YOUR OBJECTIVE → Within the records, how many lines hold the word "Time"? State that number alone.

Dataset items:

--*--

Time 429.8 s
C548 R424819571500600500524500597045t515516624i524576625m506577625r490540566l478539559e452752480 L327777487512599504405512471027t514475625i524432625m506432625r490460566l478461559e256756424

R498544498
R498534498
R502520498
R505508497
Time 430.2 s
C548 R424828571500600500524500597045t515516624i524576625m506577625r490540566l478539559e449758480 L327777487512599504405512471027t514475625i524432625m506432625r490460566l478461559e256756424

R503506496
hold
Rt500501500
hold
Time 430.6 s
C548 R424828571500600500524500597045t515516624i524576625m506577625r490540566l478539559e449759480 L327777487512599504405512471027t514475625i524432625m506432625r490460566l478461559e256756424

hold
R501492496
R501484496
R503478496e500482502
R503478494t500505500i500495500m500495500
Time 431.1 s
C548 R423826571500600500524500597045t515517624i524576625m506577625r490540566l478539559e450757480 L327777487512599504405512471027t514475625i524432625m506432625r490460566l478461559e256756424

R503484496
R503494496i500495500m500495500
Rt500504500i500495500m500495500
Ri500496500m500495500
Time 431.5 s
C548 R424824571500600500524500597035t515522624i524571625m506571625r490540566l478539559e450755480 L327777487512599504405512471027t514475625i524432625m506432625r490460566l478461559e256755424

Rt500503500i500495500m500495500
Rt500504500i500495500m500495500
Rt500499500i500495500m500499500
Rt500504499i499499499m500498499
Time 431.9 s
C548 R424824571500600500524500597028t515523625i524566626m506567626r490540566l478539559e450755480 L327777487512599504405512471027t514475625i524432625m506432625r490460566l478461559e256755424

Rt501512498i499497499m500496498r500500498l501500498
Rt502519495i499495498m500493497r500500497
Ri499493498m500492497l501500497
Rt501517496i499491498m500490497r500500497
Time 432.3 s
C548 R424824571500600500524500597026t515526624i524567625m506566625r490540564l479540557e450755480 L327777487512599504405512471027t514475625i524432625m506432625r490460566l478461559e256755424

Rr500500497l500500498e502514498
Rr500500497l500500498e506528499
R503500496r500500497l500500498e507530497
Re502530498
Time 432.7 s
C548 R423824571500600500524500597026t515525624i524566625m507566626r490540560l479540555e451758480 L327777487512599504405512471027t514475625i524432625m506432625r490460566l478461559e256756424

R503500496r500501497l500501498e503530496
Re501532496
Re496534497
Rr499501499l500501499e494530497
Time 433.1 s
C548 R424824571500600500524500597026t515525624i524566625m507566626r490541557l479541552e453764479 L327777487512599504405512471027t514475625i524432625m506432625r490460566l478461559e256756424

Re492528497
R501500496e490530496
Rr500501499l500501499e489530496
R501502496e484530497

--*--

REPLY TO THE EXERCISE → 9